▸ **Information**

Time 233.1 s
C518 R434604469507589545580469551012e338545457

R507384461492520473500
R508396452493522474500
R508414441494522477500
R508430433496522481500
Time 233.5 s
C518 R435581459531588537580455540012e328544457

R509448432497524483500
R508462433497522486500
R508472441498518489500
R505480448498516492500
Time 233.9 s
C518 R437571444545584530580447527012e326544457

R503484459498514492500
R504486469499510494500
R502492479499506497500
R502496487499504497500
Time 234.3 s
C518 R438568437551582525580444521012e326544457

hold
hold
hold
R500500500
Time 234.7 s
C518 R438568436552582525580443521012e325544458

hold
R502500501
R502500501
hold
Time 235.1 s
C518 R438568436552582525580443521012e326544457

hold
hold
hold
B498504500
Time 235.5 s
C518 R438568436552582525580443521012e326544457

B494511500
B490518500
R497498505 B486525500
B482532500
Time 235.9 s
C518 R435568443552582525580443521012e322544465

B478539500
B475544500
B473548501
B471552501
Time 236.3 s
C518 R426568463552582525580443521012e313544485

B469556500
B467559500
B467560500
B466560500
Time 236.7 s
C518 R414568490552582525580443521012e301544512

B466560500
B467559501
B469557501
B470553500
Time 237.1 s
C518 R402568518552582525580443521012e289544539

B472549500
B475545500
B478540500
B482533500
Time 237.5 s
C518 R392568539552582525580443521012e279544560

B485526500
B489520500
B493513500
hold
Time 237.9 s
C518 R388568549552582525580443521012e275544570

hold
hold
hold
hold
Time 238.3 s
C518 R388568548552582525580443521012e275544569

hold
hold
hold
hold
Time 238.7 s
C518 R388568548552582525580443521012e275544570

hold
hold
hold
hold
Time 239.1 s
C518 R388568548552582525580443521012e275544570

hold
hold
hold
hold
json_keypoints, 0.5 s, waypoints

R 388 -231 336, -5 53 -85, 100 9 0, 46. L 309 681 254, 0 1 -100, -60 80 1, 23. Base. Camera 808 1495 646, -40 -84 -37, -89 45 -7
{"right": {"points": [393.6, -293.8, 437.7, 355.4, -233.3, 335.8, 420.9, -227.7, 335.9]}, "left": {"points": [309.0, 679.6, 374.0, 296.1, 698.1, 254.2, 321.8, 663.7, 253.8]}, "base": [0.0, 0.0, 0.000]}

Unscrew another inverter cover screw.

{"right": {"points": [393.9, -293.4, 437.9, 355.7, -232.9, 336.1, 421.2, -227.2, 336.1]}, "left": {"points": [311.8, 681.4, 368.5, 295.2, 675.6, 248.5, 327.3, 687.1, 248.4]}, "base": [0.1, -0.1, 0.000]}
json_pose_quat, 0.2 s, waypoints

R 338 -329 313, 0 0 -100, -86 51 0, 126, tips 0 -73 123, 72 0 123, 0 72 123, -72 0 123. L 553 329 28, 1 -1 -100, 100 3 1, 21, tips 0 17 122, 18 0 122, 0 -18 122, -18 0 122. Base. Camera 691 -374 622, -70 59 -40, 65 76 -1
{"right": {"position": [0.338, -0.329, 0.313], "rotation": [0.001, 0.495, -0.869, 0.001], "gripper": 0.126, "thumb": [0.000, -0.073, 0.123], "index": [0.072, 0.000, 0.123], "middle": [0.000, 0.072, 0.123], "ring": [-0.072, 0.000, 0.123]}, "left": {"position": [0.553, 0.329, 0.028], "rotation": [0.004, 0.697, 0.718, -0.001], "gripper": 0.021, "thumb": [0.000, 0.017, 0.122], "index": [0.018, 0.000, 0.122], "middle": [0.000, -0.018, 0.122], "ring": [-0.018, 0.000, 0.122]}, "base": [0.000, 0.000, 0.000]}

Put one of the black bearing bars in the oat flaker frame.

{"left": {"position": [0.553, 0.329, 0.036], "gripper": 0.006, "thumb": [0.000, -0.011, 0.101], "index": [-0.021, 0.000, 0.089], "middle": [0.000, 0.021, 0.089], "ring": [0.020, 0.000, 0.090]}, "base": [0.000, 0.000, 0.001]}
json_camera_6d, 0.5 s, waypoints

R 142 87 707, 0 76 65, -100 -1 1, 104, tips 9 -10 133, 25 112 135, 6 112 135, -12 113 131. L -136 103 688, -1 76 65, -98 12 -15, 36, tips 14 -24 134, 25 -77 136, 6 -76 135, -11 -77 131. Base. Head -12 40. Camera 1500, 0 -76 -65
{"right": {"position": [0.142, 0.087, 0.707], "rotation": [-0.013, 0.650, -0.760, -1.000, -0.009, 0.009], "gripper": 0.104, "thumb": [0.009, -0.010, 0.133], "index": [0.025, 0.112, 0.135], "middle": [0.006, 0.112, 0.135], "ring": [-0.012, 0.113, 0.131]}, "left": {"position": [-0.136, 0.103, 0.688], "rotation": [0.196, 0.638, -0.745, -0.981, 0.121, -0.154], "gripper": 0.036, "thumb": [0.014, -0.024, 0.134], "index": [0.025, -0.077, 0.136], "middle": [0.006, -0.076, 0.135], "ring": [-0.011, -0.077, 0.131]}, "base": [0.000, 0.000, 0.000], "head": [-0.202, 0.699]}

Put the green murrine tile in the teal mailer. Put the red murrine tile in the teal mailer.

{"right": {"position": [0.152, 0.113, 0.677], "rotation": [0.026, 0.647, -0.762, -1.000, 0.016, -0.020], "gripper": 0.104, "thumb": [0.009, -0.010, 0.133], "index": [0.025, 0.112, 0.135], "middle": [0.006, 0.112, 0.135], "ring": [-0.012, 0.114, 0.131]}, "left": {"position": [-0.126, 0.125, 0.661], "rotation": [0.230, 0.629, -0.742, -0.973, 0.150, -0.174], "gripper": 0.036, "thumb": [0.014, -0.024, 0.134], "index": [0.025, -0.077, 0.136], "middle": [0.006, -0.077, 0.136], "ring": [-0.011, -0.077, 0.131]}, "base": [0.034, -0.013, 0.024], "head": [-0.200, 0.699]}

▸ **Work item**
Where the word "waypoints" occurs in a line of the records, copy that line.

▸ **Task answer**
json_keypoints, 0.5 s, waypoints
json_pose_quat, 0.2 s, waypoints
json_camera_6d, 0.5 s, waypoints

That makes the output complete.